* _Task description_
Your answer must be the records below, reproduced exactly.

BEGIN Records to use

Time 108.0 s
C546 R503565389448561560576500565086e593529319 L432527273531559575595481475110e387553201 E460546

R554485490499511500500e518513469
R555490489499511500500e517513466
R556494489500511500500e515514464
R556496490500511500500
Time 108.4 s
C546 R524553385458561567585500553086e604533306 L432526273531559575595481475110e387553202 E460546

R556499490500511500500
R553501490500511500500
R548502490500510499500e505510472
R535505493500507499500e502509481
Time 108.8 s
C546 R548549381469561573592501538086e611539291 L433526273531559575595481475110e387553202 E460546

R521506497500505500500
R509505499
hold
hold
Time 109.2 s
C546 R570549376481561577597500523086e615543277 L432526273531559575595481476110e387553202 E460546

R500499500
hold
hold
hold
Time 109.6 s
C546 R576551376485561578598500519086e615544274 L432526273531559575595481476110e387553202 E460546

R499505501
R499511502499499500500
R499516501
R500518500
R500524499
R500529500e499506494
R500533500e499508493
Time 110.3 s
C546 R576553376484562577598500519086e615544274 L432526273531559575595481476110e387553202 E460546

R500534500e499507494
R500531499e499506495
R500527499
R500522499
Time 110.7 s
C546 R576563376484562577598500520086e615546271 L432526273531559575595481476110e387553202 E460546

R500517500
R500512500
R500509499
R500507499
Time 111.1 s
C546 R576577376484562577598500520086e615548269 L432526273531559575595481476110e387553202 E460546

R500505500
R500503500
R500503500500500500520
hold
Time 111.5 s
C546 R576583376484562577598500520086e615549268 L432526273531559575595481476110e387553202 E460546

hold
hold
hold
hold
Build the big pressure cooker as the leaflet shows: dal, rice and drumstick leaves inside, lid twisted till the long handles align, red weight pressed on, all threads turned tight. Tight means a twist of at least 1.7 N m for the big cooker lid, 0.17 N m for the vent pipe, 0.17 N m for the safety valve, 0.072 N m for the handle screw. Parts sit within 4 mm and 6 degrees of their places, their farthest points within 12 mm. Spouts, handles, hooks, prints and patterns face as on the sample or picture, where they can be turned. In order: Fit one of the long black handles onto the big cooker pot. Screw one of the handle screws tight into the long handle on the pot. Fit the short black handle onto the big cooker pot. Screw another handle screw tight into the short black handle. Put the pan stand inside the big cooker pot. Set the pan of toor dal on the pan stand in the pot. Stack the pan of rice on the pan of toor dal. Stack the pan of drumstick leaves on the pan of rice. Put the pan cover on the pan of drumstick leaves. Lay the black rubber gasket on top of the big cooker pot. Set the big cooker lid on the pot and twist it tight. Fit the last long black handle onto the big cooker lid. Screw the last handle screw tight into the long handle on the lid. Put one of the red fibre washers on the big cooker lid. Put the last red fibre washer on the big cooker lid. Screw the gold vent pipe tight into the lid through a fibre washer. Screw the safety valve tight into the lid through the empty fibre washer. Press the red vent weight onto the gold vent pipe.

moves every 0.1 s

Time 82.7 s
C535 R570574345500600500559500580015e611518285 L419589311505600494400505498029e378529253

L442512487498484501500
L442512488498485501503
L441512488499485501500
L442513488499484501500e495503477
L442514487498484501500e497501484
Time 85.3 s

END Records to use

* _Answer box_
Time 108.0 s
C546 R503565389448561560576500565086e593529319 L432527273531559575595481475110e387553201 E460546

R554485490499511500500e518513469
R555490489499511500500e517513466
R556494489500511500500e515514464
R556496490500511500500
Time 108.4 s
C546 R524553385458561567585500553086e604533306 L432526273531559575595481475110e387553202 E460546

R556499490500511500500
R553501490500511500500
R548502490500510499500e505510472
R535505493500507499500e502509481
Time 108.8 s
C546 R548549381469561573592501538086e611539291 L433526273531559575595481475110e387553202 E460546

R521506497500505500500
R509505499
hold
hold
Time 109.2 s
C546 R570549376481561577597500523086e615543277 L432526273531559575595481476110e387553202 E460546

R500499500
hold
hold
hold
Time 109.6 s
C546 R576551376485561578598500519086e615544274 L432526273531559575595481476110e387553202 E460546

R499505501
R499511502499499500500
R499516501
R500518500
R500524499
R500529500e499506494
R500533500e499508493
Time 110.3 s
C546 R576553376484562577598500519086e615544274 L432526273531559575595481476110e387553202 E460546

R500534500e499507494
R500531499e499506495
R500527499
R500522499
Time 110.7 s
C546 R576563376484562577598500520086e615546271 L432526273531559575595481476110e387553202 E460546

R500517500
R500512500
R500509499
R500507499
Time 111.1 s
C546 R576577376484562577598500520086e615548269 L432526273531559575595481476110e387553202 E460546

R500505500
R500503500
R500503500500500500520
hold
Time 111.5 s
C546 R576583376484562577598500520086e615549268 L432526273531559575595481476110e387553202 E460546

hold
hold
hold
hold
Build the big pressure cooker as the leaflet shows: dal, rice and drumstick leaves inside, lid twisted till the long handles align, red weight pressed on, all threads turned tight. Tight means a twist of at least 1.7 N m for the big cooker lid, 0.17 N m for the vent pipe, 0.17 N m for the safety valve, 0.072 N m for the handle screw. Parts sit within 4 mm and 6 degrees of their places, their farthest points within 12 mm. Spouts, handles, hooks, prints and patterns face as on the sample or picture, where they can be turned. In order: Fit one of the long black handles onto the big cooker pot. Screw one of the handle screws tight into the long handle on the pot. Fit the short black handle onto the big cooker pot. Screw another handle screw tight into the short black handle. Put the pan stand inside the big cooker pot. Set the pan of toor dal on the pan stand in the pot. Stack the pan of rice on the pan of toor dal. Stack the pan of drumstick leaves on the pan of rice. Put the pan cover on the pan of drumstick leaves. Lay the black rubber gasket on top of the big cooker pot. Set the big cooker lid on the pot and twist it tight. Fit the last long black handle onto the big cooker lid. Screw the last handle screw tight into the long handle on the lid. Put one of the red fibre washers on the big cooker lid. Put the last red fibre washer on the big cooker lid. Screw the gold vent pipe tight into the lid through a fibre washer. Screw the safety valve tight into the lid through the empty fibre washer. Press the red vent weight onto the gold vent pipe.

moves every 0.1 s

Time 82.7 s
C535 R570574345500600500559500580015e611518285 L419589311505600494400505498029e378529253

L442512487498484501500
L442512488498485501503
L441512488499485501500
L442513488499484501500e495503477
L442514487498484501500e497501484
Time 85.3 s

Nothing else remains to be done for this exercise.